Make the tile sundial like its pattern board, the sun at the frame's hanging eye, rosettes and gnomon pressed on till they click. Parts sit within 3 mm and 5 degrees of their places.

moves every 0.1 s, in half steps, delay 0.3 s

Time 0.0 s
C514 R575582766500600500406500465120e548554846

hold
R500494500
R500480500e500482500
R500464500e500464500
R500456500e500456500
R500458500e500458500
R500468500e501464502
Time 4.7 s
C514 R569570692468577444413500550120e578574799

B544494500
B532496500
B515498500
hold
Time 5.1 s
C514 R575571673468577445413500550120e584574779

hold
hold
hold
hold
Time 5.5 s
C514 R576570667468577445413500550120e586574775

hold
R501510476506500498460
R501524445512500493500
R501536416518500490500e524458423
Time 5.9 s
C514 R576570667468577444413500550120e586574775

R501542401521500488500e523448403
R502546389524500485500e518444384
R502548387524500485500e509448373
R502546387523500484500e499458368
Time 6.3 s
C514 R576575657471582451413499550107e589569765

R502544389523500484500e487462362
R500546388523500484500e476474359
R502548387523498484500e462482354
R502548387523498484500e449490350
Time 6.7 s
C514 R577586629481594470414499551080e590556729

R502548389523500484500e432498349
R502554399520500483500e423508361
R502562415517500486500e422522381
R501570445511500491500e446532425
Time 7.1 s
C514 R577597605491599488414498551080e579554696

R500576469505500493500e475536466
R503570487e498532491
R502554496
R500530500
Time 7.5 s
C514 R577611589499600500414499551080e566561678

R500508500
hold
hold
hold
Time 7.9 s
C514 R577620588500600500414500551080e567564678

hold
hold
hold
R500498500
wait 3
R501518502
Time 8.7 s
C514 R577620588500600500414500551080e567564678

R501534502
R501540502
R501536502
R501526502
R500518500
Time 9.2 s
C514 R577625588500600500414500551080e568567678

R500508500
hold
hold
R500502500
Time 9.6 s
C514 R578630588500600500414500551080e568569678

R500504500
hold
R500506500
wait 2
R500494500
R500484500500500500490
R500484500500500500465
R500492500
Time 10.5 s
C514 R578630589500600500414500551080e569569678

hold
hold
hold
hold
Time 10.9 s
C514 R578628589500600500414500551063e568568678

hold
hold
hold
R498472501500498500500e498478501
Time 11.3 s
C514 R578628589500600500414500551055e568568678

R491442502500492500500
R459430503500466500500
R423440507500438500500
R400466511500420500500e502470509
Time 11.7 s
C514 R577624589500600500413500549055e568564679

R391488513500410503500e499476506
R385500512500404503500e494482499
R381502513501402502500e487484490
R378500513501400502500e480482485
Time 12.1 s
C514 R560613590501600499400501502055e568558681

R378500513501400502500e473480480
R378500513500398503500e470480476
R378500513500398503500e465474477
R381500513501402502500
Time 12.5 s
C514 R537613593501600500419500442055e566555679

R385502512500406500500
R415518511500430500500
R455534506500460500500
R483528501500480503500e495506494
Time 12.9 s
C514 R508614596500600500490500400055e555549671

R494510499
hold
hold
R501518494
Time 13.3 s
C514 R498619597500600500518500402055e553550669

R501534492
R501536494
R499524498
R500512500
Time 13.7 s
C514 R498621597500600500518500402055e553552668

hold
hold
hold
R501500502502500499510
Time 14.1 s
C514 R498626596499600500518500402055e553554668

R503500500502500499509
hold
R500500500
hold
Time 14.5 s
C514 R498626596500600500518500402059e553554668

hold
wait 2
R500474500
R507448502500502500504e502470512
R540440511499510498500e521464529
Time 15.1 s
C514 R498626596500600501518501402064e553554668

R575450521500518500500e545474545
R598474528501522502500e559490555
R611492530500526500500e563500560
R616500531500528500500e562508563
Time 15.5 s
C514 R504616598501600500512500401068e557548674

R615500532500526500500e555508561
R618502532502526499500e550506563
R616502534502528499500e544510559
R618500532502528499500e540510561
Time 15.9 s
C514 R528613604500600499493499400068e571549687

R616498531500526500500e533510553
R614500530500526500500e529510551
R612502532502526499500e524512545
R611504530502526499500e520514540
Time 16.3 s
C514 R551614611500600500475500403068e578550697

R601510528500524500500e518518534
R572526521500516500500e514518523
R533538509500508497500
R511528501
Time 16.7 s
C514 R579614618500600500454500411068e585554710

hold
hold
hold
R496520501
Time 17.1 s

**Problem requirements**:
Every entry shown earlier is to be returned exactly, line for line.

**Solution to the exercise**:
Make the tile sundial like its pattern board, the sun at the frame's hanging eye, rosettes and gnomon pressed on till they click. Parts sit within 3 mm and 5 degrees of their places.

moves every 0.1 s, in half steps, delay 0.3 s

Time 0.0 s
C514 R575582766500600500406500465120e548554846

hold
R500494500
R500480500e500482500
R500464500e500464500
R500456500e500456500
R500458500e500458500
R500468500e501464502
Time 4.7 s
C514 R569570692468577444413500550120e578574799

B544494500
B532496500
B515498500
hold
Time 5.1 s
C514 R575571673468577445413500550120e584574779

hold
hold
hold
hold
Time 5.5 s
C514 R576570667468577445413500550120e586574775

hold
R501510476506500498460
R501524445512500493500
R501536416518500490500e524458423
Time 5.9 s
C514 R576570667468577444413500550120e586574775

R501542401521500488500e523448403
R502546389524500485500e518444384
R502548387524500485500e509448373
R502546387523500484500e499458368
Time 6.3 s
C514 R576575657471582451413499550107e589569765

R502544389523500484500e487462362
R500546388523500484500e476474359
R502548387523498484500e462482354
R502548387523498484500e449490350
Time 6.7 s
C514 R577586629481594470414499551080e590556729

R502548389523500484500e432498349
R502554399520500483500e423508361
R502562415517500486500e422522381
R501570445511500491500e446532425
Time 7.1 s
C514 R577597605491599488414498551080e579554696

R500576469505500493500e475536466
R503570487e498532491
R502554496
R500530500
Time 7.5 s
C514 R577611589499600500414499551080e566561678

R500508500
hold
hold
hold
Time 7.9 s
C514 R577620588500600500414500551080e567564678

hold
hold
hold
R500498500
wait 3
R501518502
Time 8.7 s
C514 R577620588500600500414500551080e567564678

R501534502
R501540502
R501536502
R501526502
R500518500
Time 9.2 s
C514 R577625588500600500414500551080e568567678

R500508500
hold
hold
R500502500
Time 9.6 s
C514 R578630588500600500414500551080e568569678

R500504500
hold
R500506500
wait 2
R500494500
R500484500500500500490
R500484500500500500465
R500492500
Time 10.5 s
C514 R578630589500600500414500551080e569569678

hold
hold
hold
hold
Time 10.9 s
C514 R578628589500600500414500551063e568568678

hold
hold
hold
R498472501500498500500e498478501
Time 11.3 s
C514 R578628589500600500414500551055e568568678

R491442502500492500500
R459430503500466500500
R423440507500438500500
R400466511500420500500e502470509
Time 11.7 s
C514 R577624589500600500413500549055e568564679

R391488513500410503500e499476506
R385500512500404503500e494482499
R381502513501402502500e487484490
R378500513501400502500e480482485
Time 12.1 s
C514 R560613590501600499400501502055e568558681

R378500513501400502500e473480480
R378500513500398503500e470480476
R378500513500398503500e465474477
R381500513501402502500
Time 12.5 s
C514 R537613593501600500419500442055e566555679

R385502512500406500500
R415518511500430500500
R455534506500460500500
R483528501500480503500e495506494
Time 12.9 s
C514 R508614596500600500490500400055e555549671

R494510499
hold
hold
R501518494
Time 13.3 s
C514 R498619597500600500518500402055e553550669

R501534492
R501536494
R499524498
R500512500
Time 13.7 s
C514 R498621597500600500518500402055e553552668

hold
hold
hold
R501500502502500499510
Time 14.1 s
C514 R498626596499600500518500402055e553554668

R503500500502500499509
hold
R500500500
hold
Time 14.5 s
C514 R498626596500600500518500402059e553554668

hold
wait 2
R500474500
R507448502500502500504e502470512
R540440511499510498500e521464529
Time 15.1 s
C514 R498626596500600501518501402064e553554668

R575450521500518500500e545474545
R598474528501522502500e559490555
R611492530500526500500e563500560
R616500531500528500500e562508563
Time 15.5 s
C514 R504616598501600500512500401068e557548674

R615500532500526500500e555508561
R618502532502526499500e550506563
R616502534502528499500e544510559
R618500532502528499500e540510561
Time 15.9 s
C514 R528613604500600499493499400068e571549687

R616498531500526500500e533510553
R614500530500526500500e529510551
R612502532502526499500e524512545
R611504530502526499500e520514540
Time 16.3 s
C514 R551614611500600500475500403068e578550697

R601510528500524500500e518518534
R572526521500516500500e514518523
R533538509500508497500
R511528501
Time 16.7 s
C514 R579614618500600500454500411068e585554710

hold
hold
hold
R496520501
Time 17.1 s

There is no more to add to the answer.